Kehilangan seseorang yang sangat berarti sungguh suatu hal yang sangat berat dihadapi. Terlebih bila terjadi untuk kesekian kalinya.Kehilangan yang saya maksud bukan kematian. Kematian adalah hal yang mutlak dan tidak dapat dielak, bukan pula keputusan kita. Kehilangan yang saya maksud adalah ketika seseorang yang sungguh kita cinta dan mencintai kita sepenuh hati, lebih memilih melepaskan kita. Ya... ketika cinta menjadi satu pilihan dan cinta tak berpihak pada kita.
Ketika "mencintai" menjadi suatu pilihan, cinta itu tetap ada dan tak pernah bisa hilang. Hanya saja untuk mewujudkannya dalam suatu kata dan tindakanlah yang dapat kita pilih, apakah hendak kita nyatakan atau cukup rasakan dalam hati saja.

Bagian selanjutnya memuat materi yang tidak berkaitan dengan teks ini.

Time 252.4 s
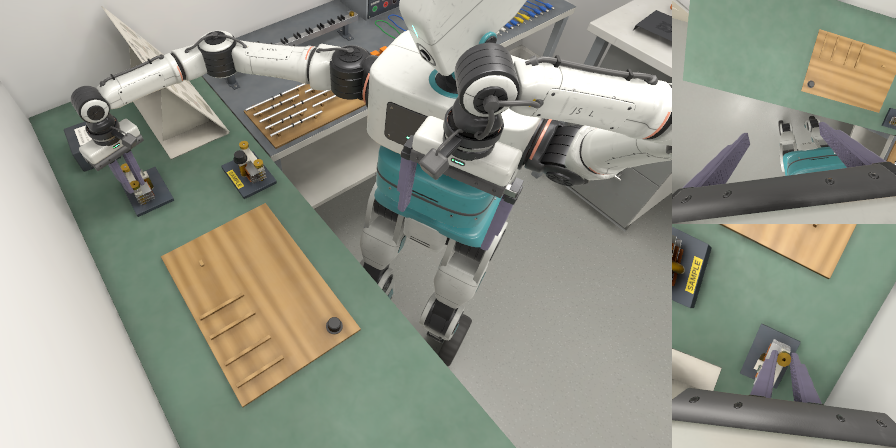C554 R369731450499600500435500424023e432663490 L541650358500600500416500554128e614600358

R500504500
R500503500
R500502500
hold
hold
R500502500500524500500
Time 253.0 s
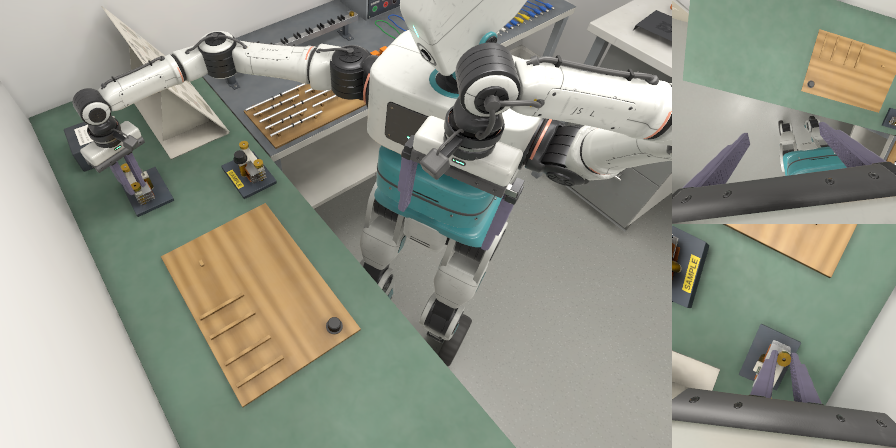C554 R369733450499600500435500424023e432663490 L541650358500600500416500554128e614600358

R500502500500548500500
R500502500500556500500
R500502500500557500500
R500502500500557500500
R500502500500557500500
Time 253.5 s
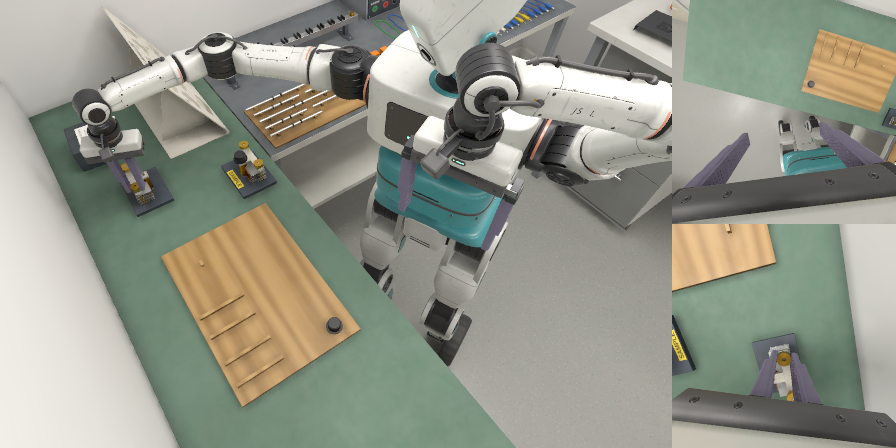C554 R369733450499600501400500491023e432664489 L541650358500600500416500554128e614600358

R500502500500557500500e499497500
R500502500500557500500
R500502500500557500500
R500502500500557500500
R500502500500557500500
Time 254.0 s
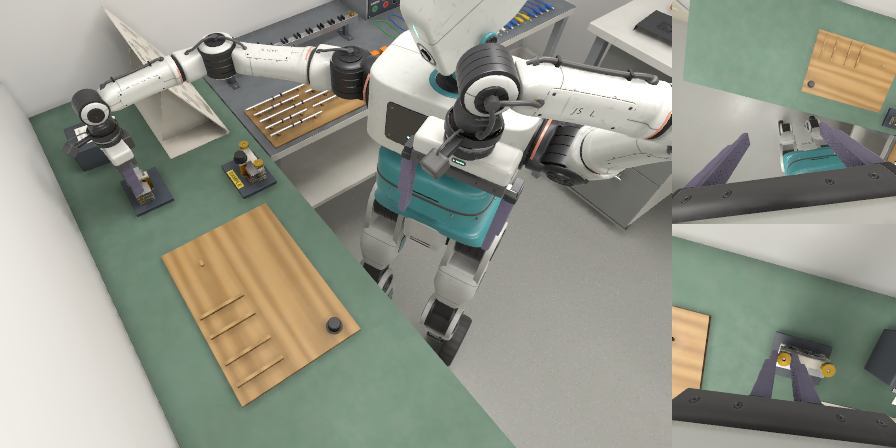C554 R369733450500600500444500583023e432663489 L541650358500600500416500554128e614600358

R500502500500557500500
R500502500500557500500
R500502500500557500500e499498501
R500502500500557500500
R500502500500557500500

Melepaskan seseorang yang sungguh kita cintai, untuk menjalani apa yang menjadi pilihannya, sesungguhnya adalah satu cara menyatakan cinta yang begitu besar melalui tindakan. Berat. Tapi bisa kita terima bila cinta yang kita miliki memang begitu besarnya.
Aku sedang mengalaminya dan aku akan melewatinya. Masih selalu terbayang semua hal tentang dia. Tidak akan pernah hilang "kabut atau asap?" itu. Kebahagiaannya sungguh menjadi bahagiaku. Aku lanjutkan hidup bersama dia dalam hatiku.
Aku memilih dia dan hanya dia karena memang hanya ada dia dihatiku.